If the Royal Mail tried to be efficient in managing its outlets we could maintain a local network far more cost effectively.
The problem is the central costs of Royal Mail and an attempt by government to stop cash payments.
If the so-called “last mile” is to be deregulated and opened up to competition, is there any mileage in having Post Offices offer services for other operators as another revenue stream? Or operating as agents for people like FedEx and UPS – they have a decent number of offices in London but elsewhere I doubt they have anything like the penetration of the PO.
Thank-you for the comments, some of which I feel highlight the issue that concerns the article:
IanP correctly identifies the salience of PO campaigns in rural areas, where I believe these campaigns first started.
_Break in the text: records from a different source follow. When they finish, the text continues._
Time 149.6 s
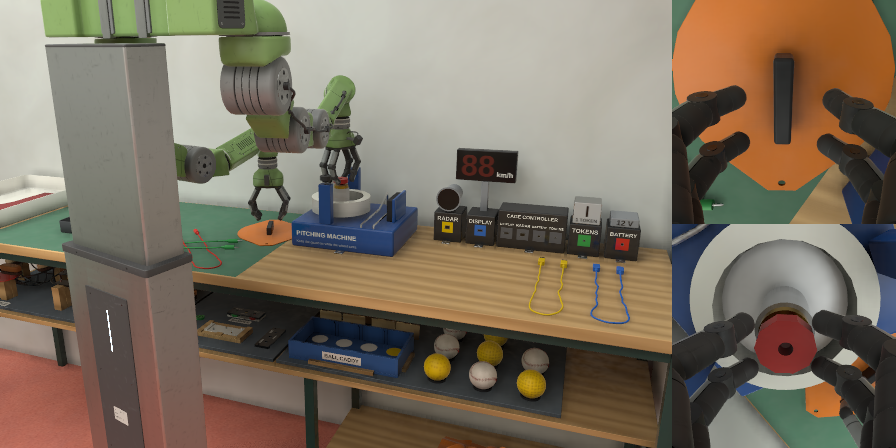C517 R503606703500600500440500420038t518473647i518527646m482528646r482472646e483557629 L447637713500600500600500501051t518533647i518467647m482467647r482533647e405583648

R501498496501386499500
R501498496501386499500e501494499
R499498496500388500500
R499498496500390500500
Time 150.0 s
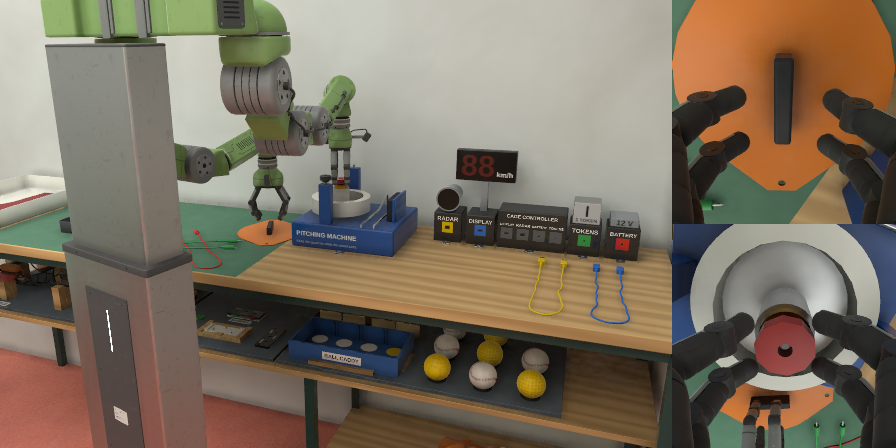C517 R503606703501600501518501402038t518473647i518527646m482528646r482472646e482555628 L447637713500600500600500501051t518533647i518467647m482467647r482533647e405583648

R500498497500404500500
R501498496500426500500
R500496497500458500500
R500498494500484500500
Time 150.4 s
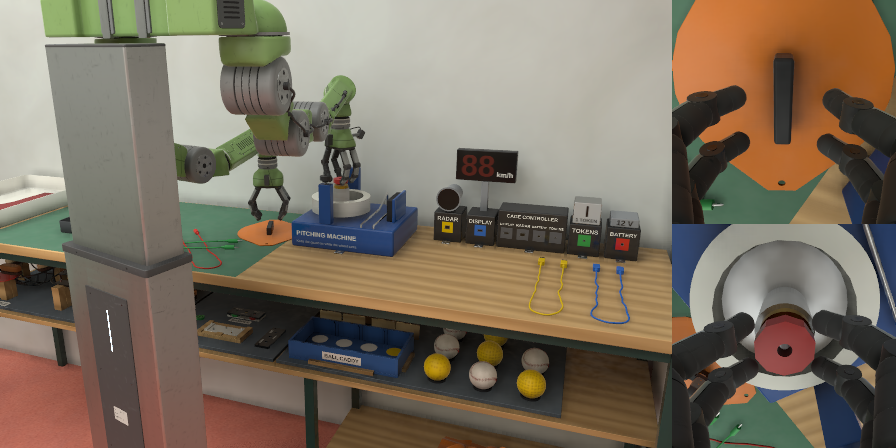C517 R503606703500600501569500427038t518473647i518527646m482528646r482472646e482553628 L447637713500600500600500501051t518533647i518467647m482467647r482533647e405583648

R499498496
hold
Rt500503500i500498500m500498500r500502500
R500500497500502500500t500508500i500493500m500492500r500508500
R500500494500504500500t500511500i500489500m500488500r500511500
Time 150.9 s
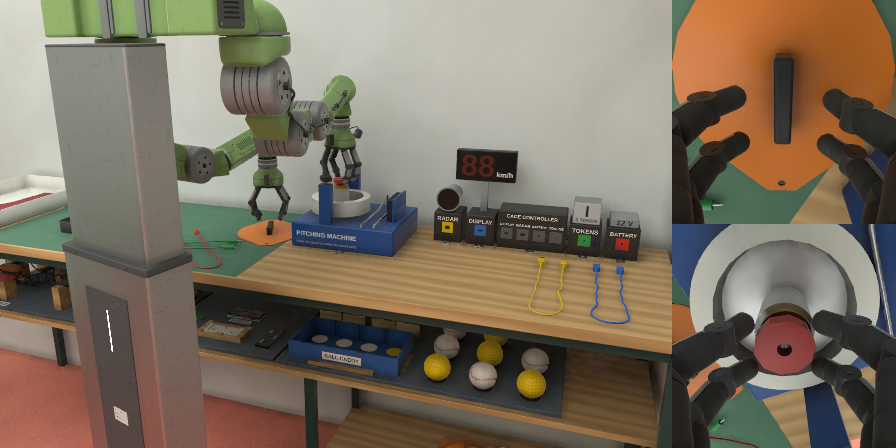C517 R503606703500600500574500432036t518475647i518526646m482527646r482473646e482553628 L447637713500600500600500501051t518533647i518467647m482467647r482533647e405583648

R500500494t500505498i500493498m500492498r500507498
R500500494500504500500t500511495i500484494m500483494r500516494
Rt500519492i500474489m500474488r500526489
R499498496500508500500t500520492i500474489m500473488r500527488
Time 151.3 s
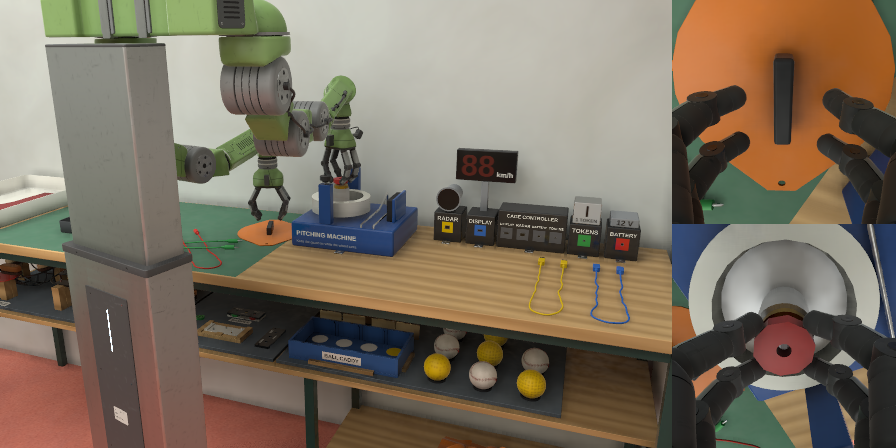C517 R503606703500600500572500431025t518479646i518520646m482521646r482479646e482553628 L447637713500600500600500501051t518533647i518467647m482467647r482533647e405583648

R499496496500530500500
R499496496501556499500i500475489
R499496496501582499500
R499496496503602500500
I agree he might have a point, my solution though would be to let Rural areas decide if that is how they want to spend some of the money currently managed by Post Office Counters.
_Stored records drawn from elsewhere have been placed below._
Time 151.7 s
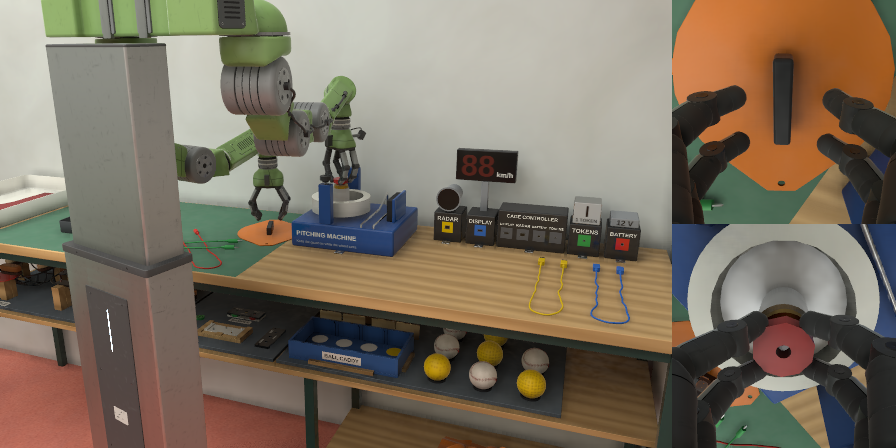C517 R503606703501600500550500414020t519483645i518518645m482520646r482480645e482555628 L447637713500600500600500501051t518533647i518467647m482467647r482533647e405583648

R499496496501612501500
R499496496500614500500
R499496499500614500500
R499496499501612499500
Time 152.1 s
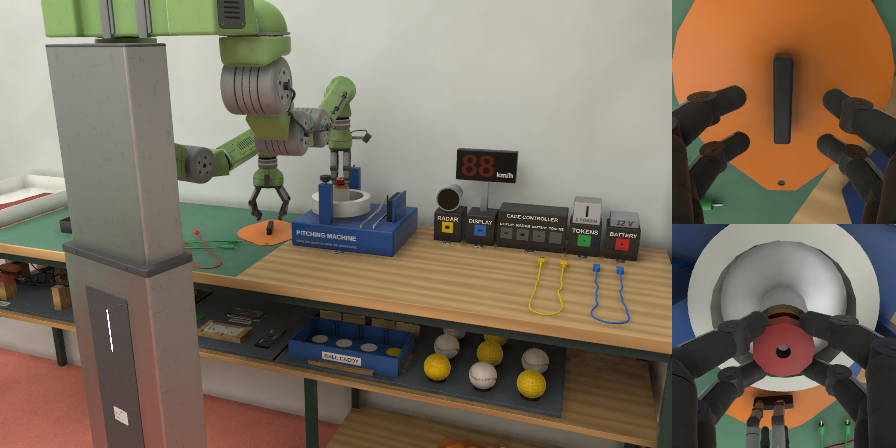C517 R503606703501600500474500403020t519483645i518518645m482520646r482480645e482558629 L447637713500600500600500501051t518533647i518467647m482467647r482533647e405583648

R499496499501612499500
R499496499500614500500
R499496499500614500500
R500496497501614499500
Bridget on the other hand lives in Islington where no one is ever likely to be very far away from some small shop or government office. She seems to suggest any challenge to PO orthodoxy is an attack on vulnerable groups.
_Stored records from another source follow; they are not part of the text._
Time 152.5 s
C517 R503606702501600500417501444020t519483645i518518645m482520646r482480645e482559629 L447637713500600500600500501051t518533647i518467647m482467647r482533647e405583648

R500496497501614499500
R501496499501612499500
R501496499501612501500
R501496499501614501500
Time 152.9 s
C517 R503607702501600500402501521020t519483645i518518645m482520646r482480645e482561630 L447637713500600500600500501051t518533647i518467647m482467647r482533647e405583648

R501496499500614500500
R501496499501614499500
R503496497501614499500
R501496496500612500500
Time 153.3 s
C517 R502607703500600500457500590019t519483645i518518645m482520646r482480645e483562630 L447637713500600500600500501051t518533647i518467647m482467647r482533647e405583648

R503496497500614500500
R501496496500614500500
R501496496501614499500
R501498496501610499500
I think that’s an error. The division in thinking on this issue is not between those who want to serve the vulnerable and those who’d like the weak to go to the wall, it’s about how you do it and how well you do it.
Bridget’s answer involves tinkering with the structure of Post Office Ltd., rather than thinking more creatively about service delivery aligned to need. It’s as though when asked the question ‘how do we improve life expectancy?’ the question carries an unwritten sub-clause that says ‘by the way you’re only allowed to do this through the NHS, otherwise we can’t put it on a Focus Leaflet and attack the government, so it doesn’t matter’
The rest of her post unsurprisingly, and that from John, then concerns the commercial viability of the Post Office.
Having not really considered whether or not the PO should be viable they want to rig the law and markets to make it so. Possibly then wasting billions on unnecessary interventions that damage the viability of other organisations purely so the necessary social services that might only cost a few hundred million can be delivered in the same packaging they are delivered in today. Those billions in turn could have been used for targeted need-based services for the vulnerable.
Public sector conservatism, in the name of helping the vulnerable, can have precisely the opposite of the intended effect.